Inocente (2012) Review | Jamie Daily

Inocente (2012)
85th Academy Awards 2013
3/5 Stars
Nominated for 1 award, which it won.
Won Best Documentary, Short Subject (Sean Fine, Andrea Nix Fine).
Watched January 21, 2014.


Inocente is definitely an Academy type documentary, and I can see by their standards how it stood out.  I haven’t watched any of the other shorts yet from this year so I’m not sure how they compare.  However, I’m not sure that Inocente would have won in my book, and here is why.


I thought it was fairly average.  The story had power and the colors and symbolism were there, but I felt that its stillness and quiet moments were a large weak point.  As a fan of photography and cinematography alike, I understand and can appreciate how just one frame or photograph can speak volumes.  In Inocente, those frames were so repetitive that the forty minute short felt like seventy.


Inocente Izucar is a 15 year old living in San Diego, California.  For all intents and purposes, she is homeless.  She has never lived one place more than three months at a time and knows most, if not all of the shelters in and around her county.  None of her friends from school know.  She has found healing in art, so much so that she can’t even keep it off her face.  She paints her face every morning, dons her bright red converse, and is off.  She enjoys being alone and does not spend a lot of time with her family, but instead at ARTS (A Reason To Survive) where she paints bright scenes from her dreams.


Inocente is chosen by the director of ARTS to be one of two chosen to host their own art show.  She creates thirty pieces in a couple months, and then sells them for twelve thousand dollars towards the program and her college fund.  The documentary follows her artistic journey and uses the art pieces as background as she narrates over the top, sharing stories of the past.  She and her family are living illegally in the United States, and Inocente feels like it is her fault that they are homeless and running scared.  Her abusive father was deported years ago, and Inocente feels directly responsible.  At only eleven years old, her mother pleaded with her that they should both jump off the Coronado bridge.  Inocente had to talk her down.


Despite the power in her words and story, I felt like the story telling was weak.  The people were all respectfully represented, but there was little shown of the difficulty of their life.  There was so much time spent in the art studio and so much less on just her life that although Inocente shared many stories and many things, very few things stood out as emotionally grabbing.  The colors and camera work were well done, as far as MTV goes, but I am surprised that the film gained an Oscar from the Academy.

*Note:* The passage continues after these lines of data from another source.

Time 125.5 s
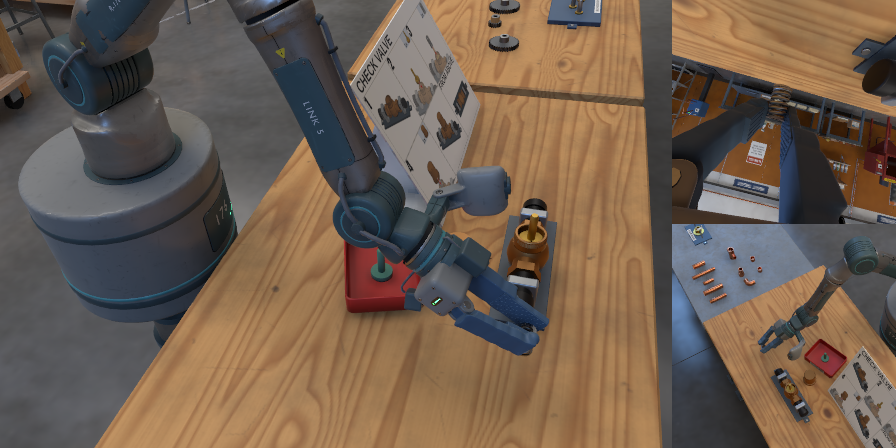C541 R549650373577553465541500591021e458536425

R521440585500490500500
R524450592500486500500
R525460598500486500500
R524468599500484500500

Inocente’s story seems like it would be fascinating, and her way of telling it is raw and real.  She feels awkward at first, not knowing how to start.  Her art is a central focus, and perhaps that was the goal.  Perhaps she and the Fines wished her art to tell her story more than her words.  They wanted it to be brighter and more positive.  I can understand that, but I guess it just was not my cup of tea.


If the story I relayed for you sounds interesting, I would recommend the film to you.  Obviously a lot of other people really enjoyed it, I was just more indifferent to it than they were.  I will say this, though–the colors were absolutely beautiful, as was Inocente.  I wish her the very best.